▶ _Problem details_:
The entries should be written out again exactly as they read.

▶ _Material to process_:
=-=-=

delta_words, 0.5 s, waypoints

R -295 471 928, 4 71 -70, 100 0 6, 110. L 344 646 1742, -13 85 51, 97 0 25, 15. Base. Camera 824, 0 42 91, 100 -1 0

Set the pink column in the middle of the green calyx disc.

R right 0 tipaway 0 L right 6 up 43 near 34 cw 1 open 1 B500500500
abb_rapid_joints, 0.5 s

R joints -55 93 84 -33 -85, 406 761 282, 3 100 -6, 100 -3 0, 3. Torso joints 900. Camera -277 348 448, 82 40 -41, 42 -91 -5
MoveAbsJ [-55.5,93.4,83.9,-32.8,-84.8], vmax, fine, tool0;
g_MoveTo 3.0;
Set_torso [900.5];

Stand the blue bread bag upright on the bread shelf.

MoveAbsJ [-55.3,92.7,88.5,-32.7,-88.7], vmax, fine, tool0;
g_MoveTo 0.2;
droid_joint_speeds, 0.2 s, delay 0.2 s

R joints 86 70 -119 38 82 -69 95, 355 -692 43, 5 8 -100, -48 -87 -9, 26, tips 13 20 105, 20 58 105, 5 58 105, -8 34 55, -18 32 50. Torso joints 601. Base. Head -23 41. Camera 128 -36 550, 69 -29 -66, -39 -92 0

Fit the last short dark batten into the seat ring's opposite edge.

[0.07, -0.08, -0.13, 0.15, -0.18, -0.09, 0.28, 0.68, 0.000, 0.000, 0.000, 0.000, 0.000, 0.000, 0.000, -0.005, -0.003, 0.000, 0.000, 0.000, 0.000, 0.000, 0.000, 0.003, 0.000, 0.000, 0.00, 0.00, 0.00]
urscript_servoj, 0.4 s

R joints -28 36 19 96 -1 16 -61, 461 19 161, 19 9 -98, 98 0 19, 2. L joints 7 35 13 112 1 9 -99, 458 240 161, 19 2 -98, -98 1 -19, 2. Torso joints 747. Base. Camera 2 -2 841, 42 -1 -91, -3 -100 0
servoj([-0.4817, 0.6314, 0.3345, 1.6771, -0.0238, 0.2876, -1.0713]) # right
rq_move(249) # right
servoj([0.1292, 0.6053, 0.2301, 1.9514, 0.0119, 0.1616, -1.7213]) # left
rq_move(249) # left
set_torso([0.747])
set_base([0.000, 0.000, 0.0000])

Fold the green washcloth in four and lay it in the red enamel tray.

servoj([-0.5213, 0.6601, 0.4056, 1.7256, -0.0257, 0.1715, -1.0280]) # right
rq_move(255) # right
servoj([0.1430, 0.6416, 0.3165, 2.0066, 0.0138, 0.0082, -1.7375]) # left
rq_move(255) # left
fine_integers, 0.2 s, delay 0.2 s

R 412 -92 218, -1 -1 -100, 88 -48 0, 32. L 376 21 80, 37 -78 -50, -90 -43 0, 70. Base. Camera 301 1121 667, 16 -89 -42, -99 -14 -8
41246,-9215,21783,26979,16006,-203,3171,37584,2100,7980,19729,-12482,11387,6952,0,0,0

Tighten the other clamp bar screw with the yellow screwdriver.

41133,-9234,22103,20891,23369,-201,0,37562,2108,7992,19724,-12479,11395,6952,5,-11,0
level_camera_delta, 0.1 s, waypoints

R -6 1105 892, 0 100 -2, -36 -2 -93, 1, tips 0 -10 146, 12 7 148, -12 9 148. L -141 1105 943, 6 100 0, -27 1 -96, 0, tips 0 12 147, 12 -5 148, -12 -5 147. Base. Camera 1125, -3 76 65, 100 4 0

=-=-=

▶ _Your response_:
delta_words, 0.5 s, waypoints

R -295 471 928, 4 71 -70, 100 0 6, 110. L 344 646 1742, -13 85 51, 97 0 25, 15. Base. Camera 824, 0 42 91, 100 -1 0

Set the pink column in the middle of the green calyx disc.

R right 0 tipaway 0 L right 6 up 43 near 34 cw 1 open 1 B500500500
abb_rapid_joints, 0.5 s

R joints -55 93 84 -33 -85, 406 761 282, 3 100 -6, 100 -3 0, 3. Torso joints 900. Camera -277 348 448, 82 40 -41, 42 -91 -5
MoveAbsJ [-55.5,93.4,83.9,-32.8,-84.8], vmax, fine, tool0;
g_MoveTo 3.0;
Set_torso [900.5];

Stand the blue bread bag upright on the bread shelf.

MoveAbsJ [-55.3,92.7,88.5,-32.7,-88.7], vmax, fine, tool0;
g_MoveTo 0.2;
droid_joint_speeds, 0.2 s, delay 0.2 s

R joints 86 70 -119 38 82 -69 95, 355 -692 43, 5 8 -100, -48 -87 -9, 26, tips 13 20 105, 20 58 105, 5 58 105, -8 34 55, -18 32 50. Torso joints 601. Base. Head -23 41. Camera 128 -36 550, 69 -29 -66, -39 -92 0

Fit the last short dark batten into the seat ring's opposite edge.

[0.07, -0.08, -0.13, 0.15, -0.18, -0.09, 0.28, 0.68, 0.000, 0.000, 0.000, 0.000, 0.000, 0.000, 0.000, -0.005, -0.003, 0.000, 0.000, 0.000, 0.000, 0.000, 0.000, 0.003, 0.000, 0.000, 0.00, 0.00, 0.00]
urscript_servoj, 0.4 s

R joints -28 36 19 96 -1 16 -61, 461 19 161, 19 9 -98, 98 0 19, 2. L joints 7 35 13 112 1 9 -99, 458 240 161, 19 2 -98, -98 1 -19, 2. Torso joints 747. Base. Camera 2 -2 841, 42 -1 -91, -3 -100 0
servoj([-0.4817, 0.6314, 0.3345, 1.6771, -0.0238, 0.2876, -1.0713]) # right
rq_move(249) # right
servoj([0.1292, 0.6053, 0.2301, 1.9514, 0.0119, 0.1616, -1.7213]) # left
rq_move(249) # left
set_torso([0.747])
set_base([0.000, 0.000, 0.0000])

Fold the green washcloth in four and lay it in the red enamel tray.

servoj([-0.5213, 0.6601, 0.4056, 1.7256, -0.0257, 0.1715, -1.0280]) # right
rq_move(255) # right
servoj([0.1430, 0.6416, 0.3165, 2.0066, 0.0138, 0.0082, -1.7375]) # left
rq_move(255) # left
fine_integers, 0.2 s, delay 0.2 s

R 412 -92 218, -1 -1 -100, 88 -48 0, 32. L 376 21 80, 37 -78 -50, -90 -43 0, 70. Base. Camera 301 1121 667, 16 -89 -42, -99 -14 -8
41246,-9215,21783,26979,16006,-203,3171,37584,2100,7980,19729,-12482,11387,6952,0,0,0

Tighten the other clamp bar screw with the yellow screwdriver.

41133,-9234,22103,20891,23369,-201,0,37562,2108,7992,19724,-12479,11395,6952,5,-11,0
level_camera_delta, 0.1 s, waypoints

R -6 1105 892, 0 100 -2, -36 -2 -93, 1, tips 0 -10 146, 12 7 148, -12 9 148. L -141 1105 943, 6 100 0, -27 1 -96, 0, tips 0 12 147, 12 -5 148, -12 -5 147. Base. Camera 1125, -3 76 65, 100 4 0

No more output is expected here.